Status: accepted Date: 2026-06-01

Context

Three distinct execution contexts need AI calls:

  1. Local dev — no Snowflake connection, no API cost, fast iteration (Ollama).
  2. Interactive Streamlit session — must stay inside Snowflake for GDPR; serverless compute preferred to avoid idle WH cost (Cortex).
  3. Serverless batch task — no WH available; EAI direct API call is ~5× cheaper than Cortex + WH for non-interactive workloads (EAI → Anthropic/Mistral).

Without an abstraction, application code must branch on environment, and every new context requires a code change in the calling app.

Decision

PinkyAI.__init__ accepts a backend parameter: "cortex" | "ollama" | "groq" | "task". All public methods (complete, extract, classify, filter, embed, parse_document, count_tokens) have the same signature regardless of backend.

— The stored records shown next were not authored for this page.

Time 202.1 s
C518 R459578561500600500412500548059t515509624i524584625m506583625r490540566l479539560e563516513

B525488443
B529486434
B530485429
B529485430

The active backend is resolved from the PINKY_AI_BACKEND environment variable by the get_ai(session) factory function. Application code calls ai.complete(...) unchanged across all environments.

Consequences

  • backend="task" is only valid inside a serverless task. Calling it from a Streamlit session would spin up no WH but would expose data to external APIs — prohibited for products handling minor data (see ADR-0003).
  • Local model quality (Ollama mistral) diverges from prod quality (Cortex mistral-large2). Local mode is for integration testing of the pipeline shape, not for output quality.
  • backend="groq" is a dev-cloud shortcut (fast, cheap) — not for production.
  • Adding a new backend requires only a new branch in _call_openai_compat; calling code never changes.